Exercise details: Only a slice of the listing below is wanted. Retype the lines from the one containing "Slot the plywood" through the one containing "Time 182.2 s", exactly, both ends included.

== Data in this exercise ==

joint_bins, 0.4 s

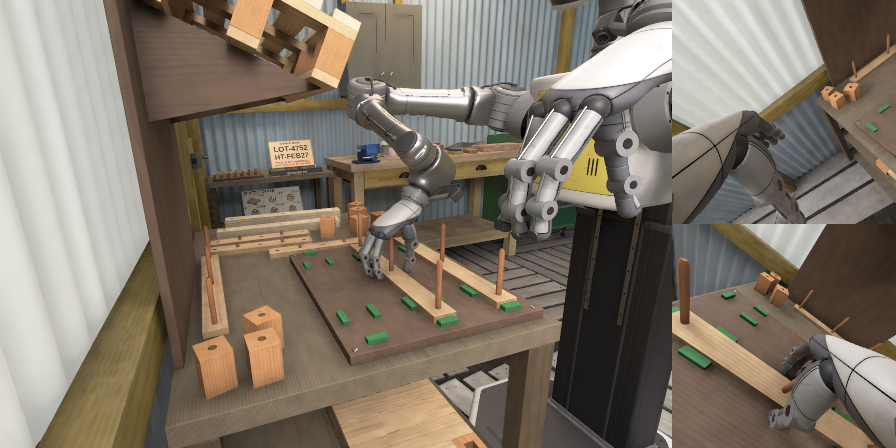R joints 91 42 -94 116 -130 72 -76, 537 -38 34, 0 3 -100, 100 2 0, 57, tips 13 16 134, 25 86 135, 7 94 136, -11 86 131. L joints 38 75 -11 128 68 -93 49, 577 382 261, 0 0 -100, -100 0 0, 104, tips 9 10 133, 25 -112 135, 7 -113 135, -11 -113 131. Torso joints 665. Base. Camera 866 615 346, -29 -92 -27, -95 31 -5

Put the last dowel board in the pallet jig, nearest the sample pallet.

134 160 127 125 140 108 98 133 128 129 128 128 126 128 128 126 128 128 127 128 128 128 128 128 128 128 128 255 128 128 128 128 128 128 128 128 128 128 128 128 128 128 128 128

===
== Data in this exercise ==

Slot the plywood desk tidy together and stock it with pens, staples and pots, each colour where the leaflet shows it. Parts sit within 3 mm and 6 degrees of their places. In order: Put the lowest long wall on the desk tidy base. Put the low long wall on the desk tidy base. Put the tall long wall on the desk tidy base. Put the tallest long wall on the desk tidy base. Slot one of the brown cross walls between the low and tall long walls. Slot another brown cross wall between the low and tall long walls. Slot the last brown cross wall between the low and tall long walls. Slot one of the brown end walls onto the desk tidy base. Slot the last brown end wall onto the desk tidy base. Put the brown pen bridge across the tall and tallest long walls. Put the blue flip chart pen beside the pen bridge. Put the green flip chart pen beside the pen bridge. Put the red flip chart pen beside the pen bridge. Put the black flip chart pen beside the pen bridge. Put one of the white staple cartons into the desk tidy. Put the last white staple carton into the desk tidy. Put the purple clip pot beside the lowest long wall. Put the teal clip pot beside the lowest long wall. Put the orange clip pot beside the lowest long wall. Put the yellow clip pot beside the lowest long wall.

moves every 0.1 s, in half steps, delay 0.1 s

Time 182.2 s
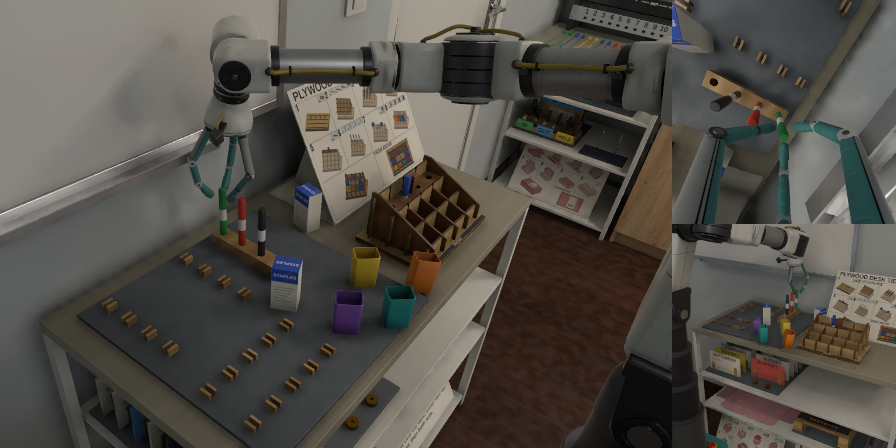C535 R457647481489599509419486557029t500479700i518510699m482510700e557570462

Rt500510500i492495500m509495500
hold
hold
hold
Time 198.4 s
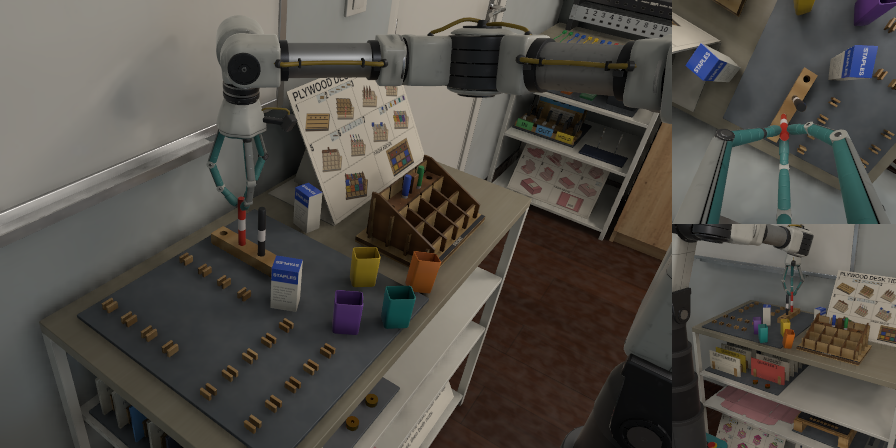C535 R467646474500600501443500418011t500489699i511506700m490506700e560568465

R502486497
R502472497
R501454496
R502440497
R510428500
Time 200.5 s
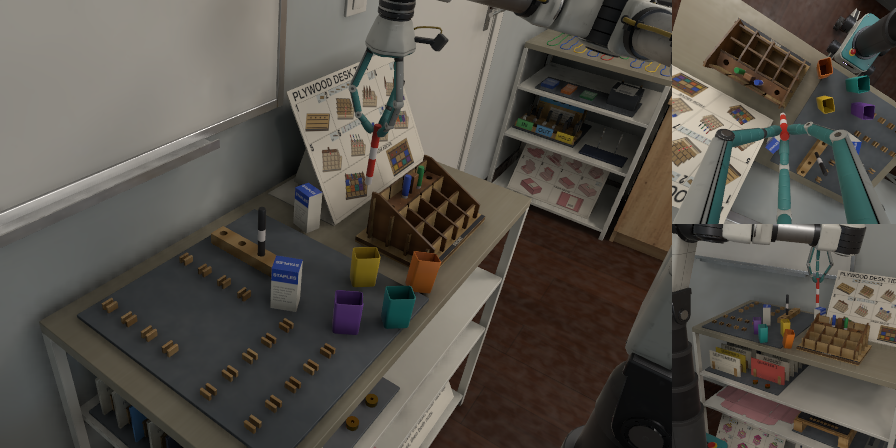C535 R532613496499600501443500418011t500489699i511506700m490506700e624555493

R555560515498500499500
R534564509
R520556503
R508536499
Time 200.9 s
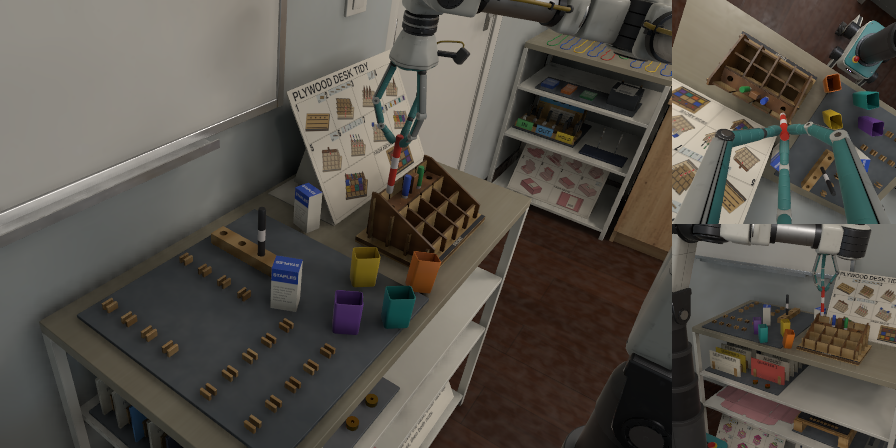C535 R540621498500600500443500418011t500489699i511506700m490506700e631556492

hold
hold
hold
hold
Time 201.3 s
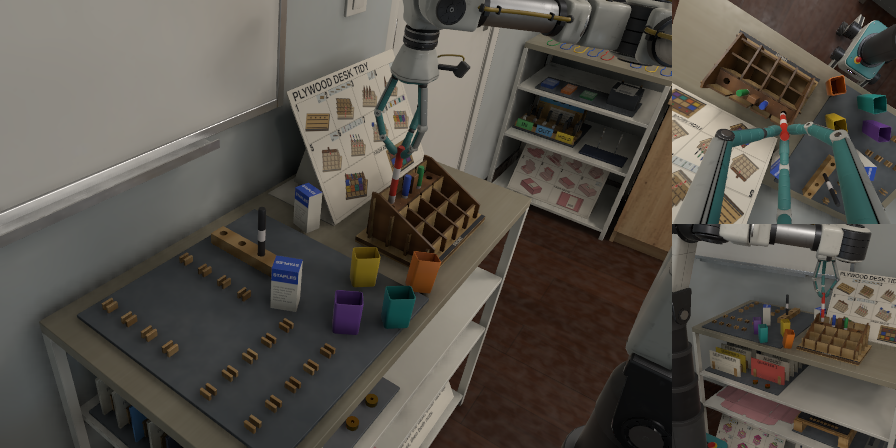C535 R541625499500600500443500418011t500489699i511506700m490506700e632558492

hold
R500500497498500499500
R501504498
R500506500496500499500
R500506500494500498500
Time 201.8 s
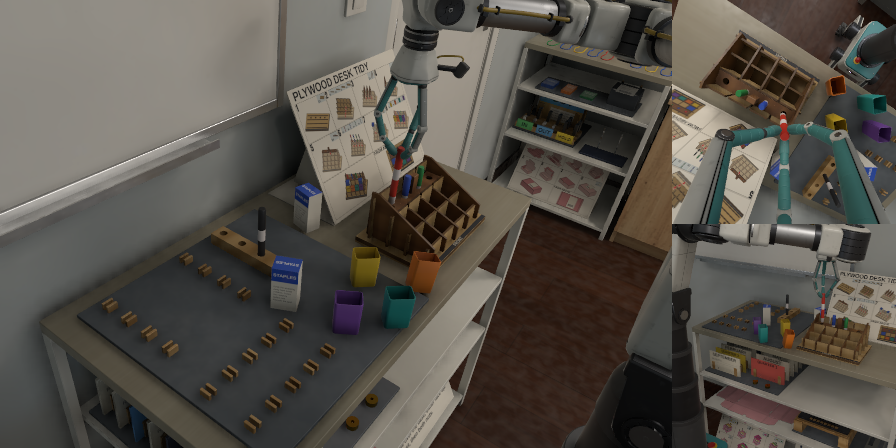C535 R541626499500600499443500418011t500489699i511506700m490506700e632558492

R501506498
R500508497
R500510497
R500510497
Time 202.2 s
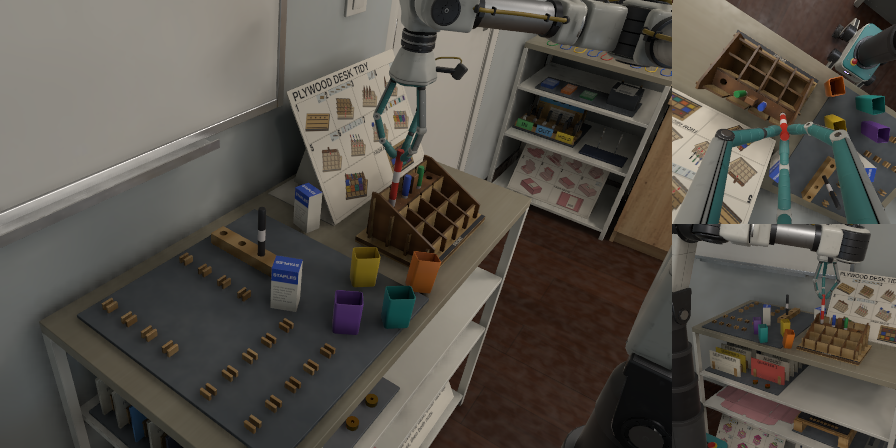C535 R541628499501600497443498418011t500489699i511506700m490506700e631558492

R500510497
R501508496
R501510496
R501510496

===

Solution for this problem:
Slot the plywood desk tidy together and stock it with pens, staples and pots, each colour where the leaflet shows it. Parts sit within 3 mm and 6 degrees of their places. In order: Put the lowest long wall on the desk tidy base. Put the low long wall on the desk tidy base. Put the tall long wall on the desk tidy base. Put the tallest long wall on the desk tidy base. Slot one of the brown cross walls between the low and tall long walls. Slot another brown cross wall between the low and tall long walls. Slot the last brown cross wall between the low and tall long walls. Slot one of the brown end walls onto the desk tidy base. Slot the last brown end wall onto the desk tidy base. Put the brown pen bridge across the tall and tallest long walls. Put the blue flip chart pen beside the pen bridge. Put the green flip chart pen beside the pen bridge. Put the red flip chart pen beside the pen bridge. Put the black flip chart pen beside the pen bridge. Put one of the white staple cartons into the desk tidy. Put the last white staple carton into the desk tidy. Put the purple clip pot beside the lowest long wall. Put the teal clip pot beside the lowest long wall. Put the orange clip pot beside the lowest long wall. Put the yellow clip pot beside the lowest long wall.

moves every 0.1 s, in half steps, delay 0.1 s

Time 182.2 s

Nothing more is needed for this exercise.